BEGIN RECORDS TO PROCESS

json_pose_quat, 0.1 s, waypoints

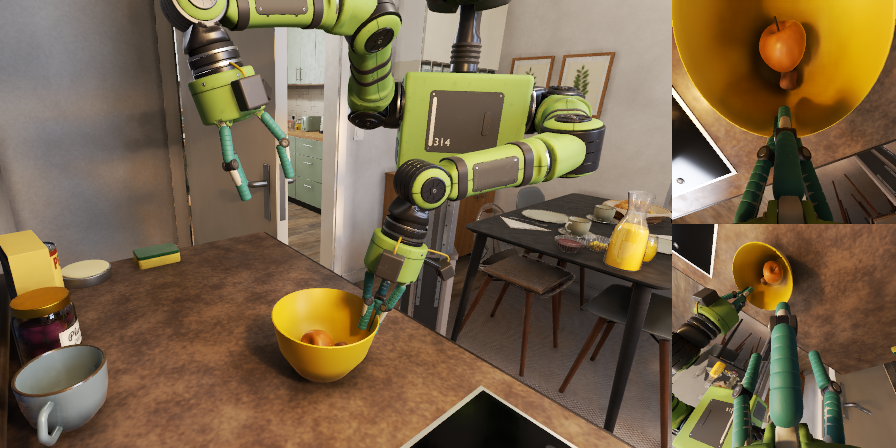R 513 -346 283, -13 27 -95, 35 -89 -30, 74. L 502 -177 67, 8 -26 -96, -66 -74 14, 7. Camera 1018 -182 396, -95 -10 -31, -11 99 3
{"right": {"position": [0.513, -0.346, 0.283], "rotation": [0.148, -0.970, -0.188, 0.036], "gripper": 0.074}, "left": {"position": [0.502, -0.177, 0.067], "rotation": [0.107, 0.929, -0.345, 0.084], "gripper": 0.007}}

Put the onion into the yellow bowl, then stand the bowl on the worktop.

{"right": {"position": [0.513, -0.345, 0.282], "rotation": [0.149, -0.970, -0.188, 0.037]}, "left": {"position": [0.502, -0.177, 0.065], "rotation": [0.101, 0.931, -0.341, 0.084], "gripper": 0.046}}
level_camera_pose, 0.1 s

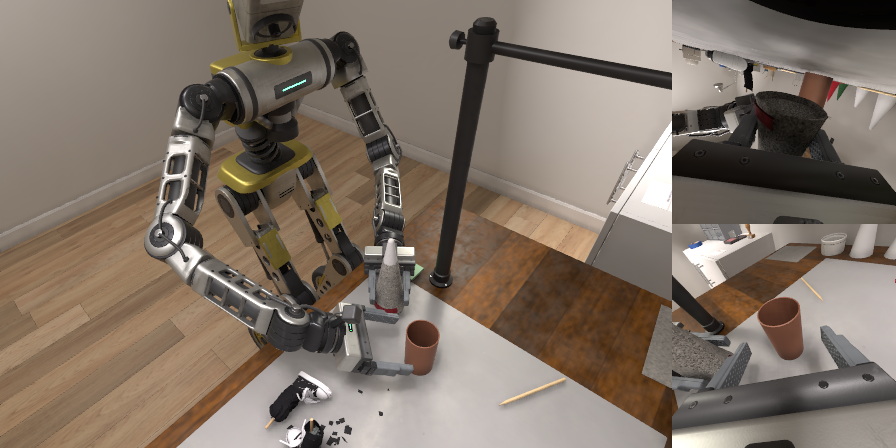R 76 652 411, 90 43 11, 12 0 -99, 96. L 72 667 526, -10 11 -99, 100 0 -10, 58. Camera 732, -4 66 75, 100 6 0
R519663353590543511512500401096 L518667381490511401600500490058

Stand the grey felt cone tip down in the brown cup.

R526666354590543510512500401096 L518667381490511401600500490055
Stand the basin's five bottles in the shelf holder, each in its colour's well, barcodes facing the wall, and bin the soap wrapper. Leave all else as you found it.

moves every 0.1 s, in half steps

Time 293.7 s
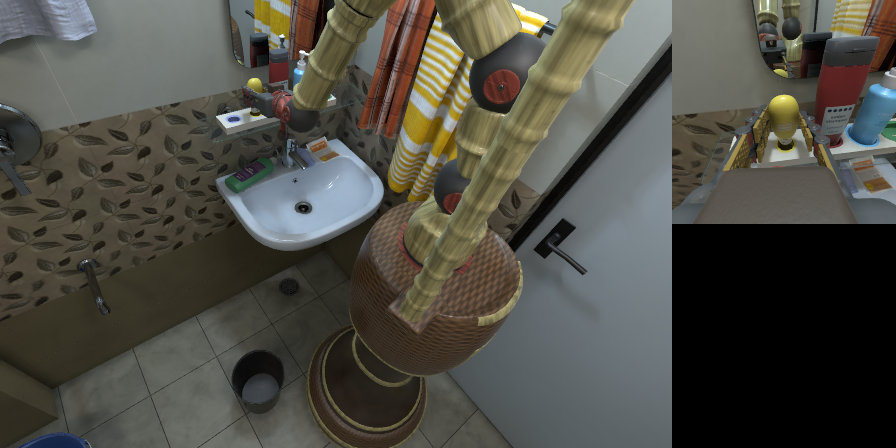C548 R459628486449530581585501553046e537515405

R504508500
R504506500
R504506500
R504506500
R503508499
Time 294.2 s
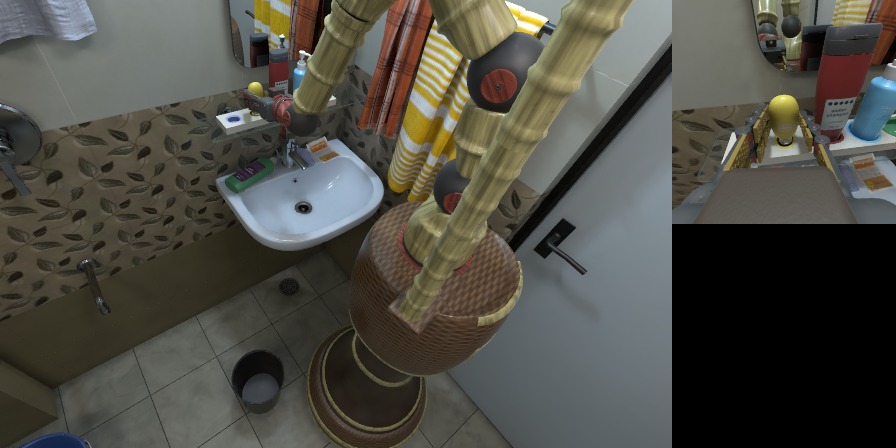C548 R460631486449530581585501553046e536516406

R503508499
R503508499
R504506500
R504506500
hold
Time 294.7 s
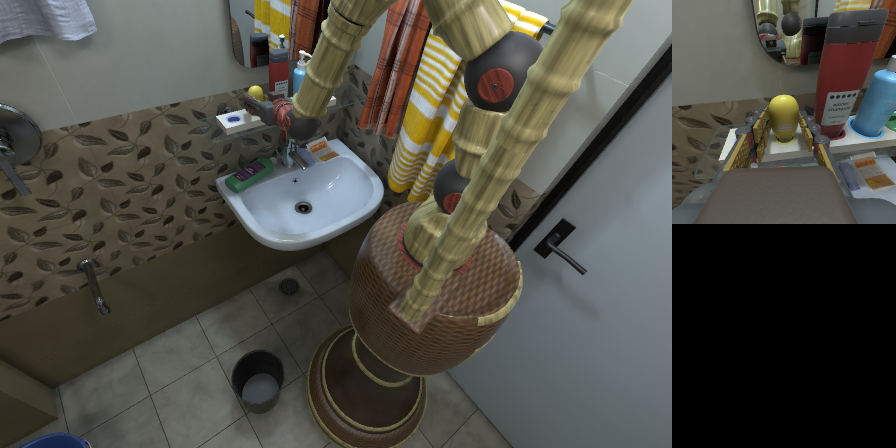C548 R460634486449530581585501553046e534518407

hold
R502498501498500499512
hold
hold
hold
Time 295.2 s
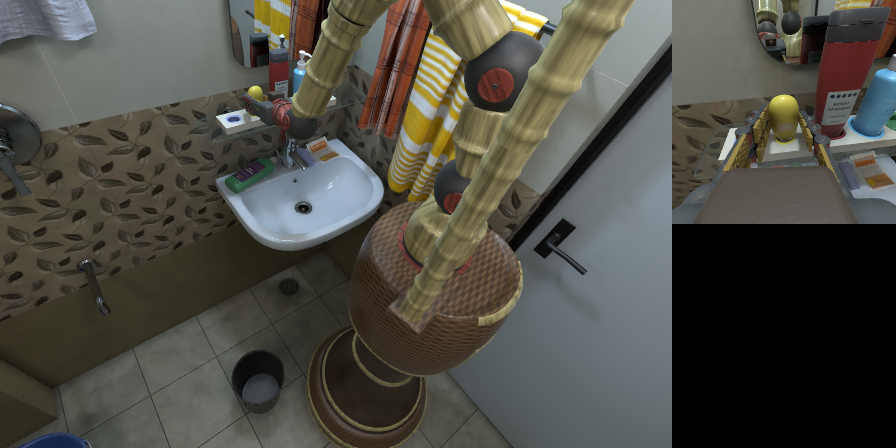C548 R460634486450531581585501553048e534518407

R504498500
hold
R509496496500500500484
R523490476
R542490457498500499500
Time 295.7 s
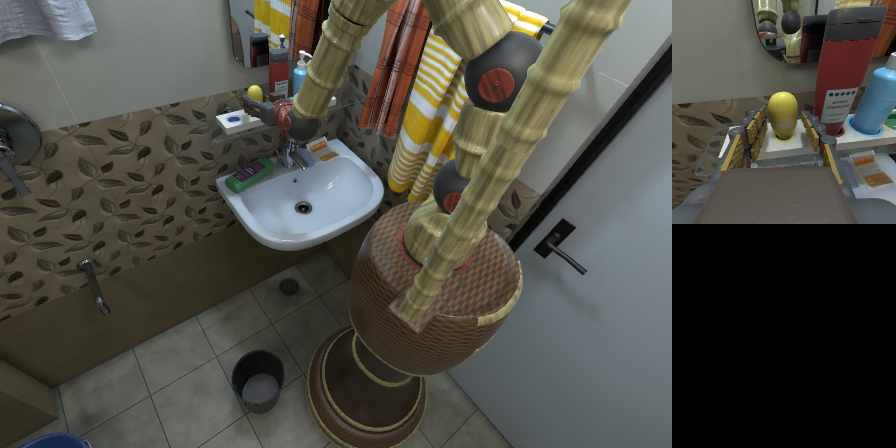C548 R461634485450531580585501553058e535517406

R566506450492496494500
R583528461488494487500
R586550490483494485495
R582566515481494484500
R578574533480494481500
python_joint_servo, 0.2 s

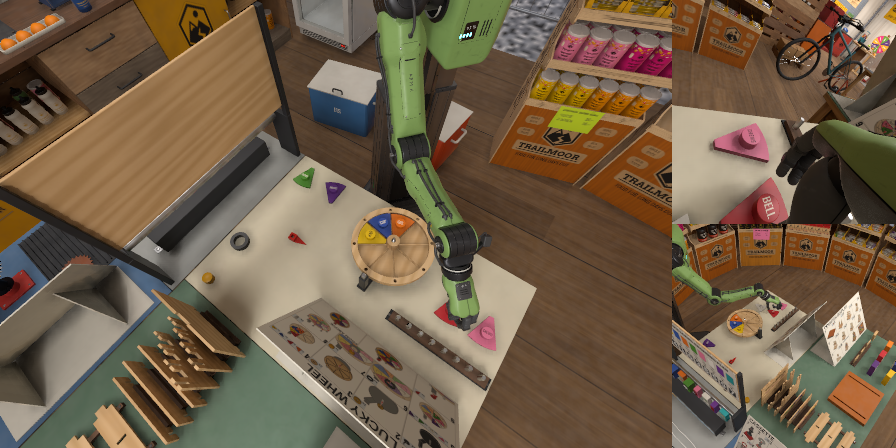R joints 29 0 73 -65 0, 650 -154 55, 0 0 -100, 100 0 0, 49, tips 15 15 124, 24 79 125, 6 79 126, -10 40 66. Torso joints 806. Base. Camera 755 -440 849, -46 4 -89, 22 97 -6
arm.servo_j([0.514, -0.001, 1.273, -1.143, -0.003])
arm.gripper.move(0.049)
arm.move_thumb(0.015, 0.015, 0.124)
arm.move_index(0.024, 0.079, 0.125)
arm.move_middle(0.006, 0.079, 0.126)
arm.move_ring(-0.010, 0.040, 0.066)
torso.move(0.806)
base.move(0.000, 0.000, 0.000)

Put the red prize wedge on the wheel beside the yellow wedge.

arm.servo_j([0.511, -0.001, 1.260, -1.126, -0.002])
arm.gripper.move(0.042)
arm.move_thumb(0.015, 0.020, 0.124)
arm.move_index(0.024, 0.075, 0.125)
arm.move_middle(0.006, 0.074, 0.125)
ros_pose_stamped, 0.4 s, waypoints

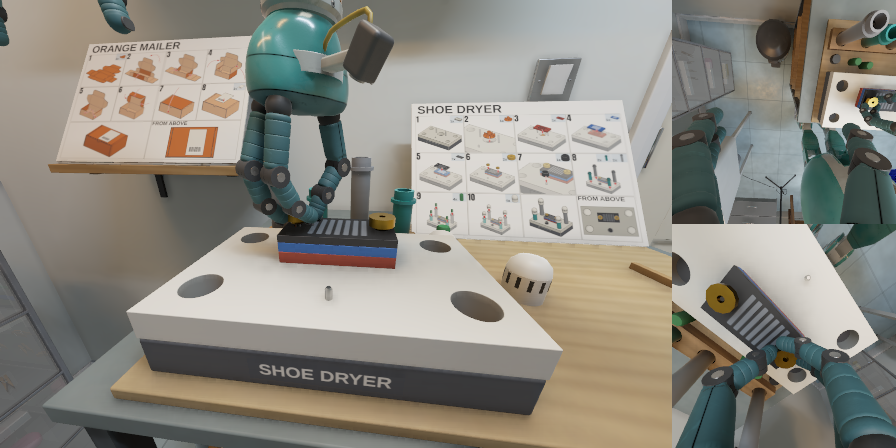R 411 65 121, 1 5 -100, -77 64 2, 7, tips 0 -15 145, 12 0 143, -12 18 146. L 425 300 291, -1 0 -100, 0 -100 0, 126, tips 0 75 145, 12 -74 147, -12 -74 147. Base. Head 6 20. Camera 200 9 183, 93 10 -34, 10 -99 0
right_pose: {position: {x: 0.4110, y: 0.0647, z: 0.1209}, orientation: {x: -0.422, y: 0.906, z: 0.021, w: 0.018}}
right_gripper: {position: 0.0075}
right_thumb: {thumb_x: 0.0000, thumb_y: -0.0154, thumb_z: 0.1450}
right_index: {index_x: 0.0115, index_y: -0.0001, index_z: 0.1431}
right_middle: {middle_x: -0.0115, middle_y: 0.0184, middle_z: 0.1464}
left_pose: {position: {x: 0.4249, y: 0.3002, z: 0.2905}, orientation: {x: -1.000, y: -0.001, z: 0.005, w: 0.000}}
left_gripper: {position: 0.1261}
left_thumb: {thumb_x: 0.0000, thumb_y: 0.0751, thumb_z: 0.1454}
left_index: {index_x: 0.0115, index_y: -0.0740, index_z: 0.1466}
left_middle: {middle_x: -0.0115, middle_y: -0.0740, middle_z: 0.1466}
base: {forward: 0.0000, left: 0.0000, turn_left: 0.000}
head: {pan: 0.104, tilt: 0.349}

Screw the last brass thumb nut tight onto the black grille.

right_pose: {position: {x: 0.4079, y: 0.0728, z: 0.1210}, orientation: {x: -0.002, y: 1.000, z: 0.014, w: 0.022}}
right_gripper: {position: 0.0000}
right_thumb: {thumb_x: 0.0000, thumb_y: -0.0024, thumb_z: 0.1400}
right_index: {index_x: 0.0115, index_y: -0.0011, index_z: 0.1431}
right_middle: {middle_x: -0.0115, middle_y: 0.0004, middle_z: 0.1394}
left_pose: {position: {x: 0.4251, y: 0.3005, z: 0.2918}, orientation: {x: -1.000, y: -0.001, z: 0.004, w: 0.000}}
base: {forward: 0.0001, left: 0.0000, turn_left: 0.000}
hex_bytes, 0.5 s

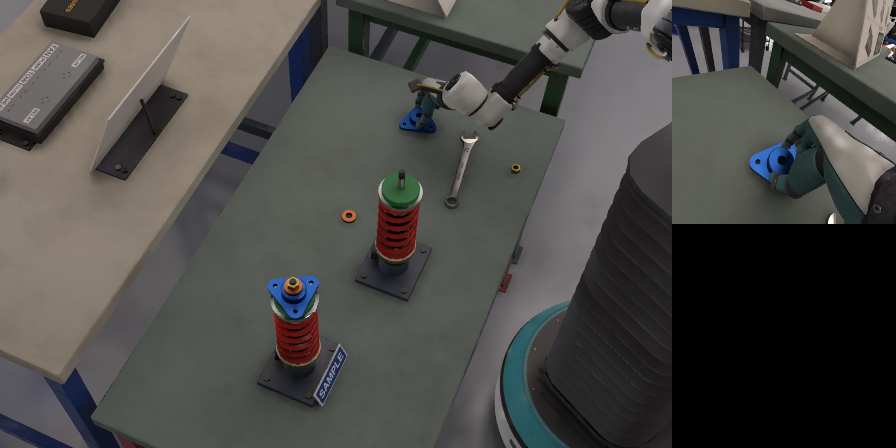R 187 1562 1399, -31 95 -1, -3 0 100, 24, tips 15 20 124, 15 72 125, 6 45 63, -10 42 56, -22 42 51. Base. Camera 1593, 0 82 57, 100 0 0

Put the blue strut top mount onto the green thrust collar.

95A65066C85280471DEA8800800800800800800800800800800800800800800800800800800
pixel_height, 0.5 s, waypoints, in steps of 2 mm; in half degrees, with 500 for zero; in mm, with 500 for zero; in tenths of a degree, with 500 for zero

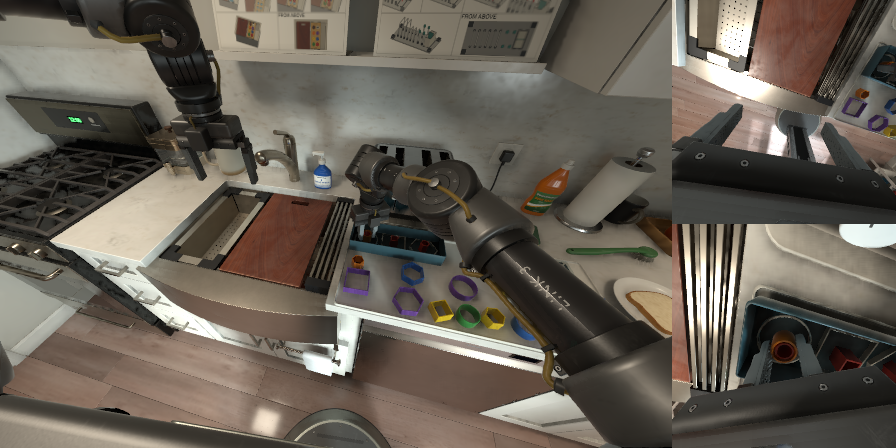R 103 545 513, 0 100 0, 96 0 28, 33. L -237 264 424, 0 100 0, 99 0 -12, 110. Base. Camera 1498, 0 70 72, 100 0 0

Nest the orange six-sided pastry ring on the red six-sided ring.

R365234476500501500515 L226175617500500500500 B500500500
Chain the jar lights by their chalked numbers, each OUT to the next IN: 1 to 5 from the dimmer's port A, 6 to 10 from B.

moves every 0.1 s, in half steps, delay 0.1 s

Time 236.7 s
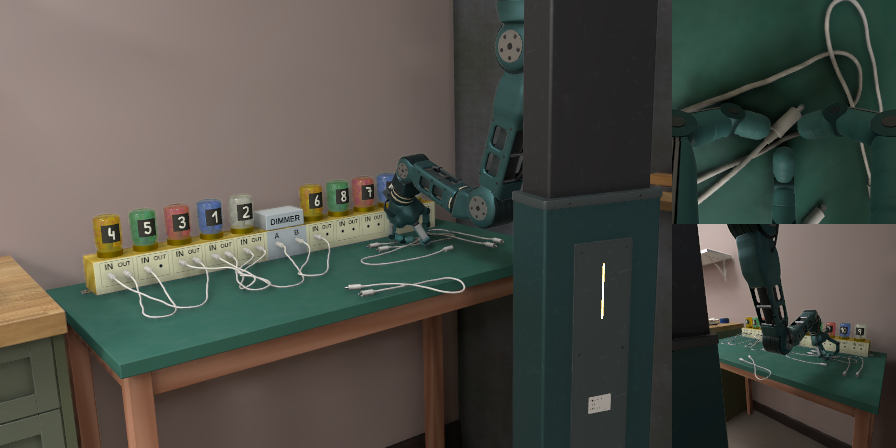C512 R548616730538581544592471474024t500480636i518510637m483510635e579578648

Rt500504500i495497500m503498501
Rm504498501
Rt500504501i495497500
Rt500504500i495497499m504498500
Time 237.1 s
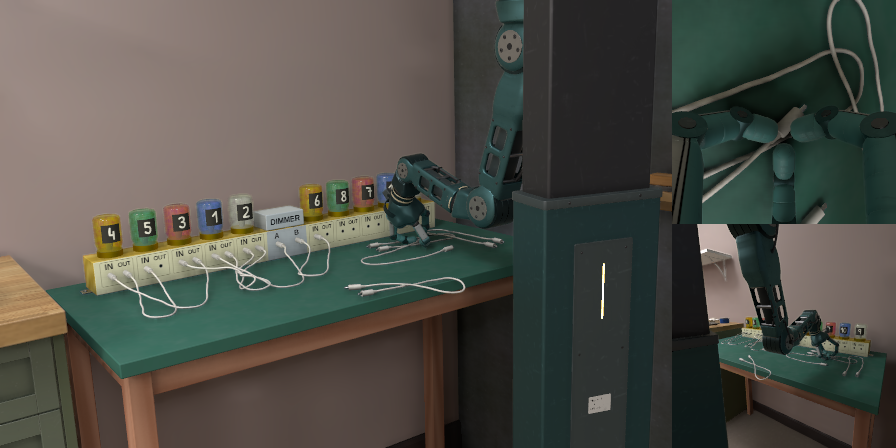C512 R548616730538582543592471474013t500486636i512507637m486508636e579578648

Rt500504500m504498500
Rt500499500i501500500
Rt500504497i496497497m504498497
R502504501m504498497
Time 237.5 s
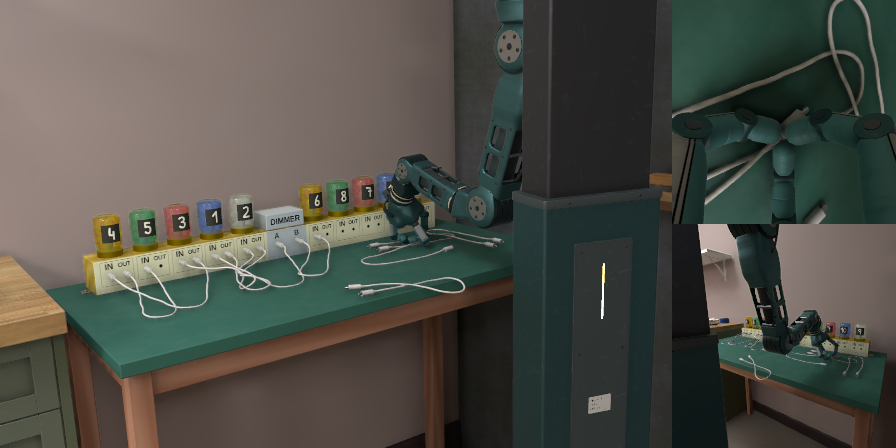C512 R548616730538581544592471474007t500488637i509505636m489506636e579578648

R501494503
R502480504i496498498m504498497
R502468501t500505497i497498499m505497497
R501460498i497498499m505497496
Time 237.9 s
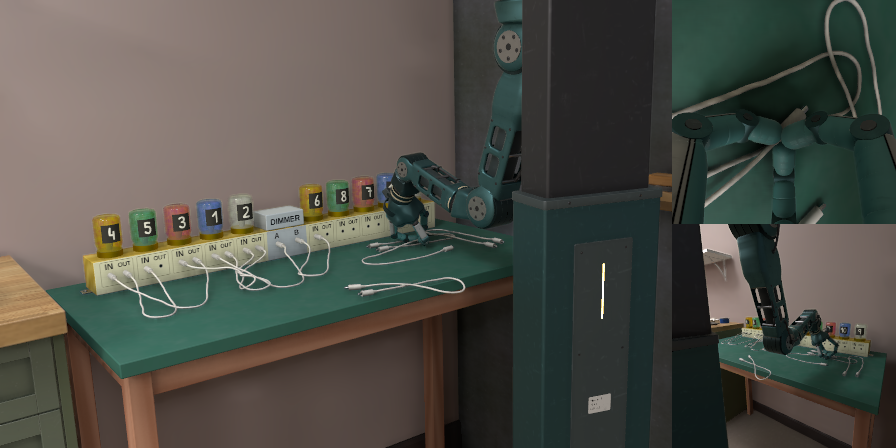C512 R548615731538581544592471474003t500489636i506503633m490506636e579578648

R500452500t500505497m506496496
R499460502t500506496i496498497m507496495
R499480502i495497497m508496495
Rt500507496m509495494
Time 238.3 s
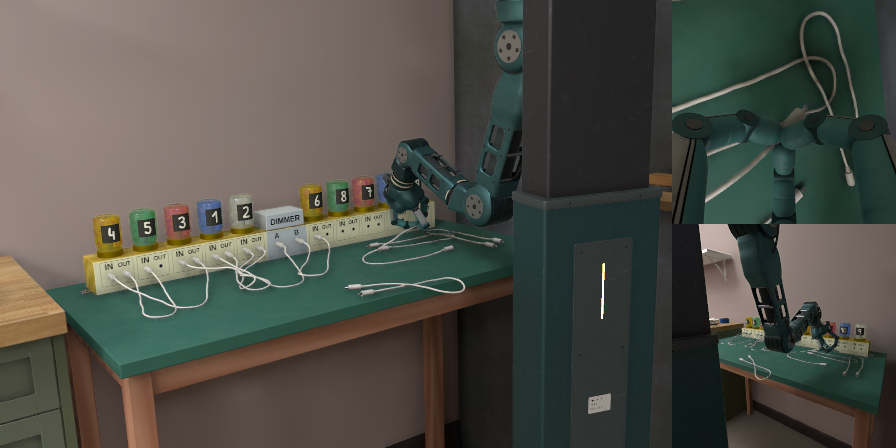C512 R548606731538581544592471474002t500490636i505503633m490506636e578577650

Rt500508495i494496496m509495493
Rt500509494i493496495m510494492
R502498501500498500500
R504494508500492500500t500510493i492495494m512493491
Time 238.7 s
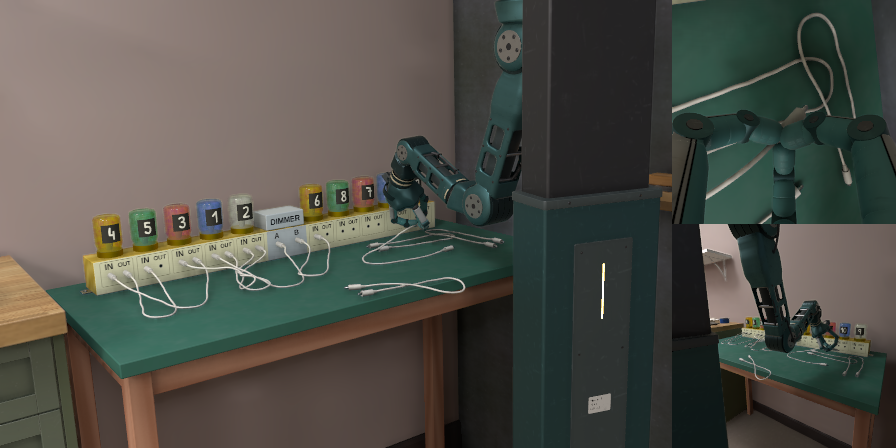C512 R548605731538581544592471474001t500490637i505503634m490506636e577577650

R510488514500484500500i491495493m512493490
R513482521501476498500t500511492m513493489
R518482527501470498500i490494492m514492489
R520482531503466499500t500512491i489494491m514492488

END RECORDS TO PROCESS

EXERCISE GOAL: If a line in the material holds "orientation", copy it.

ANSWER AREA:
right_pose: {position: {x: 0.4110, y: 0.0647, z: 0.1209}, orientation: {x: -0.422, y: 0.906, z: 0.021, w: 0.018}}
left_pose: {position: {x: 0.4249, y: 0.3002, z: 0.2905}, orientation: {x: -1.000, y: -0.001, z: 0.005, w: 0.000}}
right_pose: {position: {x: 0.4079, y: 0.0728, z: 0.1210}, orientation: {x: -0.002, y: 1.000, z: 0.014, w: 0.022}}
left_pose: {position: {x: 0.4251, y: 0.3005, z: 0.2918}, orientation: {x: -1.000, y: -0.001, z: 0.004, w: 0.000}}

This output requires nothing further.